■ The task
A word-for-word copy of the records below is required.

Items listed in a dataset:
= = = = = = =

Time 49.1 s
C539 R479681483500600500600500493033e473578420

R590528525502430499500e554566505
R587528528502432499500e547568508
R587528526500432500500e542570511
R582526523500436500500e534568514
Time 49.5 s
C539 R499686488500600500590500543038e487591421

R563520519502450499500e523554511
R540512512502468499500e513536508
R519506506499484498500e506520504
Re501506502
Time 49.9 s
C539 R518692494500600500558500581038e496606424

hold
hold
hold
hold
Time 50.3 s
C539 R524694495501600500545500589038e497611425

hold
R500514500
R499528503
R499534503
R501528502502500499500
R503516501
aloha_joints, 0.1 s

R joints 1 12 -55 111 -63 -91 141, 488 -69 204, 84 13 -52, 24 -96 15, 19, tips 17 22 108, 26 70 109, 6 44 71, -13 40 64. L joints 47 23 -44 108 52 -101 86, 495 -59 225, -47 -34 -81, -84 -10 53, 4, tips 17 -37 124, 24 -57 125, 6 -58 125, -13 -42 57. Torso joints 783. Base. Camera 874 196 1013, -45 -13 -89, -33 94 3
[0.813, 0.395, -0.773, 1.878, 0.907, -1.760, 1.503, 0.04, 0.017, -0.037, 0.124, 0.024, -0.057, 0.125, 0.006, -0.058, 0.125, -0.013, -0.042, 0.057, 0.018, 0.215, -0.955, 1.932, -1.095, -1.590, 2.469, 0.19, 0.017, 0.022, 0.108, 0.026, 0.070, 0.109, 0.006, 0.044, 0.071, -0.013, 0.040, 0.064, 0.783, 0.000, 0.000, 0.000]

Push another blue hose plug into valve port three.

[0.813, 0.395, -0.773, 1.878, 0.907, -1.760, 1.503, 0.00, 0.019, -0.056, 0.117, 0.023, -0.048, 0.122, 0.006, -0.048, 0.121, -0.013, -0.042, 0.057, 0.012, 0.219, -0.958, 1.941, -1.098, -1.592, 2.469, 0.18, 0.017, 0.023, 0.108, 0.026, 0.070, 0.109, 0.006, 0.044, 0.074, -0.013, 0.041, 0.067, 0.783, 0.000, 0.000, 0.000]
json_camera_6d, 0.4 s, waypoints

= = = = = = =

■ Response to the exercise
Time 49.1 s
C539 R479681483500600500600500493033e473578420

R590528525502430499500e554566505
R587528528502432499500e547568508
R587528526500432500500e542570511
R582526523500436500500e534568514
Time 49.5 s
C539 R499686488500600500590500543038e487591421

R563520519502450499500e523554511
R540512512502468499500e513536508
R519506506499484498500e506520504
Re501506502
Time 49.9 s
C539 R518692494500600500558500581038e496606424

hold
hold
hold
hold
Time 50.3 s
C539 R524694495501600500545500589038e497611425

hold
R500514500
R499528503
R499534503
R501528502502500499500
R503516501
aloha_joints, 0.1 s

R joints 1 12 -55 111 -63 -91 141, 488 -69 204, 84 13 -52, 24 -96 15, 19, tips 17 22 108, 26 70 109, 6 44 71, -13 40 64. L joints 47 23 -44 108 52 -101 86, 495 -59 225, -47 -34 -81, -84 -10 53, 4, tips 17 -37 124, 24 -57 125, 6 -58 125, -13 -42 57. Torso joints 783. Base. Camera 874 196 1013, -45 -13 -89, -33 94 3
[0.813, 0.395, -0.773, 1.878, 0.907, -1.760, 1.503, 0.04, 0.017, -0.037, 0.124, 0.024, -0.057, 0.125, 0.006, -0.058, 0.125, -0.013, -0.042, 0.057, 0.018, 0.215, -0.955, 1.932, -1.095, -1.590, 2.469, 0.19, 0.017, 0.022, 0.108, 0.026, 0.070, 0.109, 0.006, 0.044, 0.071, -0.013, 0.040, 0.064, 0.783, 0.000, 0.000, 0.000]

Push another blue hose plug into valve port three.

[0.813, 0.395, -0.773, 1.878, 0.907, -1.760, 1.503, 0.00, 0.019, -0.056, 0.117, 0.023, -0.048, 0.122, 0.006, -0.048, 0.121, -0.013, -0.042, 0.057, 0.012, 0.219, -0.958, 1.941, -1.098, -1.592, 2.469, 0.18, 0.017, 0.023, 0.108, 0.026, 0.070, 0.109, 0.006, 0.044, 0.074, -0.013, 0.041, 0.067, 0.783, 0.000, 0.000, 0.000]
json_camera_6d, 0.4 s, waypoints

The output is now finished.